Xcel Energy's IRP targets 1,230 MW of BESS by 2030. The state's 60% wind penetration drove four-hour day-ahead spreads of $243/MW-day, higher than other MISO states.

Nevertheless, interconnection costs offset these strengths. One developer withdrew a 100 MW project after MISO assigned $80 million in network upgrade costs. Developers who can absorb this risk gain first-mover advantage.

Missouri plans 1,000 MW by 2030 through coal retirement replacements

Ameren's Missouri IRP commits 1,000 MW of BESS by 2030, driven by coal plant retirements. Land costs at $4,800 per acre are almost half the cost in Illinois or Indiana. Its six-project queue is the smallest in MISO.

However, Missouri has no state permitting framework for standalone BESS. Every project requires local county approval, and some jurisdictions restrict BESS to solar-accessory use only.

As of Februray 11, 2026, Missouri’s first 400 MW BESS project was approved, meeting 40% of Ameren’s announced IRP.

Indiana proves utility offtake works without mandates

Indiana leads MISO with 337 MW of operational BESS, all built through utility offtake from NIPSCO and AES Indiana. AEP's 765 kV backbone provides high-voltage injection points at retiring coal plants with minimal upgrade costs.


​How should developers choose between these five states?

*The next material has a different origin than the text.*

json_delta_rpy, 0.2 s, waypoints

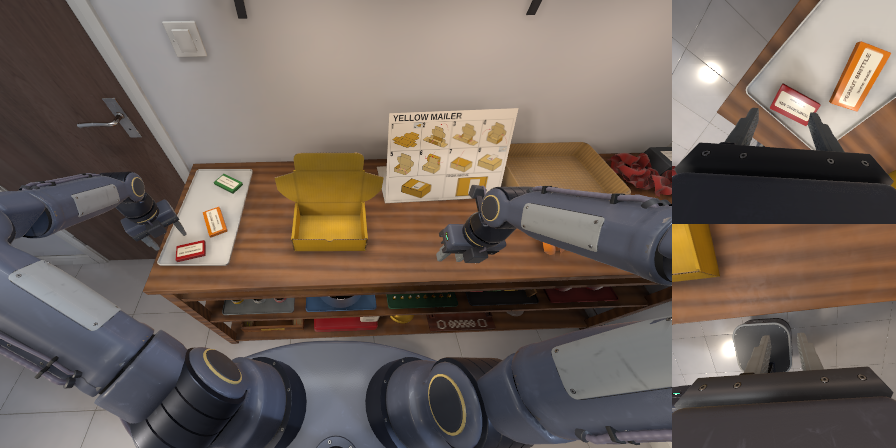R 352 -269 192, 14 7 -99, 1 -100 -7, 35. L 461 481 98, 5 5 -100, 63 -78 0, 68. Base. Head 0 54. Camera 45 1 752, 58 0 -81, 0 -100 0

Projects backed by utility offtake in mandate states are most likely to reach operation. The rest of the 49 GW queue will thin dramatically. Between the 5 states, the question is which risks a developer can manage and which ones they cannot. In mandate states, the offtake agreement is the revenue. Utilities procure by law, not by choice. That obligation converts a legislative target into a contracted revenue stream that project finance lenders will accept.